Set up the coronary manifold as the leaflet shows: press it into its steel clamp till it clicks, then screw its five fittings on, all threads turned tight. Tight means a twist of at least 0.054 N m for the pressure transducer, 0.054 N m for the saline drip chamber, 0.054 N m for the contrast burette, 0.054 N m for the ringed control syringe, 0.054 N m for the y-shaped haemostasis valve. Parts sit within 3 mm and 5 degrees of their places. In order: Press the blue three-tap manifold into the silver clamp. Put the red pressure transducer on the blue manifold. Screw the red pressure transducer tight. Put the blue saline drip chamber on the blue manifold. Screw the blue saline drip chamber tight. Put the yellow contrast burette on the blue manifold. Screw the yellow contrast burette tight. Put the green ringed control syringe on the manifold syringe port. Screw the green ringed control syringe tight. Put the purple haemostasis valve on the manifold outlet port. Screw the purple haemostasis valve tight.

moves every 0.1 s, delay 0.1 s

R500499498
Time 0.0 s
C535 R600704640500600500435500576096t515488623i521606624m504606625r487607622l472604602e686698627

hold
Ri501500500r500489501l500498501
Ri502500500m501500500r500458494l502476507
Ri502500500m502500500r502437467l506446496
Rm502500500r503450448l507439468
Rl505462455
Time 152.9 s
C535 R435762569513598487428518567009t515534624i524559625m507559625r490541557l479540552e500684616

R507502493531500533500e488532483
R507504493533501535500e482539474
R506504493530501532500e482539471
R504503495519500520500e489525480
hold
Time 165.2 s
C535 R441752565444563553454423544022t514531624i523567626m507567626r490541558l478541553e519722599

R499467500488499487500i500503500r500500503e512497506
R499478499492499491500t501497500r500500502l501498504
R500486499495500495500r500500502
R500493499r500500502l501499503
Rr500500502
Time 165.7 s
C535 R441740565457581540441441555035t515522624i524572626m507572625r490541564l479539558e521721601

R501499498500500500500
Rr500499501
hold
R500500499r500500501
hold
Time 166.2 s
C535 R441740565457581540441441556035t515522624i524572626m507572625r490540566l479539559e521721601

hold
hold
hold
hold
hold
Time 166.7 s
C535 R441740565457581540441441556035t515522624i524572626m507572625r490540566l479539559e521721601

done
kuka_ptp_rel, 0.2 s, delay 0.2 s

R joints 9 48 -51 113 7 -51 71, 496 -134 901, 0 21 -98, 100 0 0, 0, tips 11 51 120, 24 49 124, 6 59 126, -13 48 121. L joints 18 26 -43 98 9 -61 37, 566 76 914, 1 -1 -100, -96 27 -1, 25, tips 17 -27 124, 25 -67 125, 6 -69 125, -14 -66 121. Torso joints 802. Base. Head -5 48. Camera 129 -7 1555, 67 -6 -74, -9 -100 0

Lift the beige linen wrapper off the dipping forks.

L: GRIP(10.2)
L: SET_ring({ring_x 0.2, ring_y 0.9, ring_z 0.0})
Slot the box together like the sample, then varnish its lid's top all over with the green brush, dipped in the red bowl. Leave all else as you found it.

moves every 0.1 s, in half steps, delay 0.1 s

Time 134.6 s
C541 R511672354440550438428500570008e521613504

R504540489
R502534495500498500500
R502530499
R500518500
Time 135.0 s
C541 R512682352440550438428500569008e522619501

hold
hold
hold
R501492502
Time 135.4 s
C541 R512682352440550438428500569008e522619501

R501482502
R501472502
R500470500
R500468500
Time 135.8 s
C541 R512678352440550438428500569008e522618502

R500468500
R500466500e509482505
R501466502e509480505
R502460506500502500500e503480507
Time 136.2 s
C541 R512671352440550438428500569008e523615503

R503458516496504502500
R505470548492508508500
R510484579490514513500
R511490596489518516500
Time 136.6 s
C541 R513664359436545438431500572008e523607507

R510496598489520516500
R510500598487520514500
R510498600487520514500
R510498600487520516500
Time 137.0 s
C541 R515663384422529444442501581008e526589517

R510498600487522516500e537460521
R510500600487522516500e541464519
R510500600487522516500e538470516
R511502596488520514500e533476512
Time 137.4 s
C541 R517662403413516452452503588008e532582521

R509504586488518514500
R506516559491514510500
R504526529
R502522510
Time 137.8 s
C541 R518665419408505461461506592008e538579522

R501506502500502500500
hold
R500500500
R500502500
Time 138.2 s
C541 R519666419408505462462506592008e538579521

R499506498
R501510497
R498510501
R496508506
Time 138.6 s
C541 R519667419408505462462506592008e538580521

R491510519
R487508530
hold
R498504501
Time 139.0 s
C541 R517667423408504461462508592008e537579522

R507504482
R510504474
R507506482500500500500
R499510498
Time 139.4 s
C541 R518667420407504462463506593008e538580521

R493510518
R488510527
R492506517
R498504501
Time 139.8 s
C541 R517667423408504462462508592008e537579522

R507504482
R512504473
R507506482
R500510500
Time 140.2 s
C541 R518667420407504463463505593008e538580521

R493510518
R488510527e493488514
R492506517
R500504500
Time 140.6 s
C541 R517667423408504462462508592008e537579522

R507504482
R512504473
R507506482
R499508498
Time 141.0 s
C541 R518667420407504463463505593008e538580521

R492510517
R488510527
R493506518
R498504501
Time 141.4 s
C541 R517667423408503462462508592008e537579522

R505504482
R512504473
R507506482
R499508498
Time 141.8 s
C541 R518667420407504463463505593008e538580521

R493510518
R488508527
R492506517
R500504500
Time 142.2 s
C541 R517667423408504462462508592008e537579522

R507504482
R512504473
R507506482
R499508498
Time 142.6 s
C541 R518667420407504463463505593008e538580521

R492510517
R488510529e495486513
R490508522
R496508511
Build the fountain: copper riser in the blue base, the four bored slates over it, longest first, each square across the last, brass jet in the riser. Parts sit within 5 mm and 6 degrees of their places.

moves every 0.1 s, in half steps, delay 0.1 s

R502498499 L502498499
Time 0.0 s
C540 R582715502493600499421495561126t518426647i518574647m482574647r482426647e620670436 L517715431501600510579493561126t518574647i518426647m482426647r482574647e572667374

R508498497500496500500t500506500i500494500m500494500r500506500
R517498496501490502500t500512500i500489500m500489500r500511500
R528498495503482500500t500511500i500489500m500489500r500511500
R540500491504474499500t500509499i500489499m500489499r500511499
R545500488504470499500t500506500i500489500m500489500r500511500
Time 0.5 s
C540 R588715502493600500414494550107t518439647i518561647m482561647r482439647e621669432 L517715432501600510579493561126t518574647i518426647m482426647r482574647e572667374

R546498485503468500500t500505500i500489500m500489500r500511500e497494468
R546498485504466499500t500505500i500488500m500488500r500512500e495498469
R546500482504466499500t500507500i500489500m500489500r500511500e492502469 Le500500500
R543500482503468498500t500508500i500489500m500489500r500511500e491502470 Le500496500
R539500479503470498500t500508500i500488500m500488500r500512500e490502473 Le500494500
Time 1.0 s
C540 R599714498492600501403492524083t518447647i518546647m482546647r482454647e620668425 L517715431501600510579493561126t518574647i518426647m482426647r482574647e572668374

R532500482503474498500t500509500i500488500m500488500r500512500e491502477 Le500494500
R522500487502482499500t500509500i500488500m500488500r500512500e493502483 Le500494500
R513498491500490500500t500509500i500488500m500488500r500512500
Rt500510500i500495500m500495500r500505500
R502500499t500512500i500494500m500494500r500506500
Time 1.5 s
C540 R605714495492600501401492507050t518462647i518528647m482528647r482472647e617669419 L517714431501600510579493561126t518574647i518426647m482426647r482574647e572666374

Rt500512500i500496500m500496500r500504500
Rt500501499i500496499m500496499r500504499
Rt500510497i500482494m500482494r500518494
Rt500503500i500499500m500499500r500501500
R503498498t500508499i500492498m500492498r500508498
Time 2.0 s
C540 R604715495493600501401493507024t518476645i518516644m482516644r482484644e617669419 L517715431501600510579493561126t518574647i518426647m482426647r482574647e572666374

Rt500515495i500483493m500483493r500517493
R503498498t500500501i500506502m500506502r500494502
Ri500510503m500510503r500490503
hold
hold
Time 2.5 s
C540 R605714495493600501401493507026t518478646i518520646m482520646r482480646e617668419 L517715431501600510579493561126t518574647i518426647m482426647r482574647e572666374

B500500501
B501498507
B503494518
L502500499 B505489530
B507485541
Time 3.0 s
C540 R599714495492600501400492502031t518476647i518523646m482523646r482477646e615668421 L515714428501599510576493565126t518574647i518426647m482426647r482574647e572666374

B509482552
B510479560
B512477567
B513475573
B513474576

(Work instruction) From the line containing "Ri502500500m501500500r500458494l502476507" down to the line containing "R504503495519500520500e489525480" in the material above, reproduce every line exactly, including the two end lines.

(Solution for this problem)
Ri502500500m501500500r500458494l502476507
Ri502500500m502500500r502437467l506446496
Rm502500500r503450448l507439468
Rl505462455
Time 152.9 s
C535 R435762569513598487428518567009t515534624i524559625m507559625r490541557l479540552e500684616

R507502493531500533500e488532483
R507504493533501535500e482539474
R506504493530501532500e482539471
R504503495519500520500e489525480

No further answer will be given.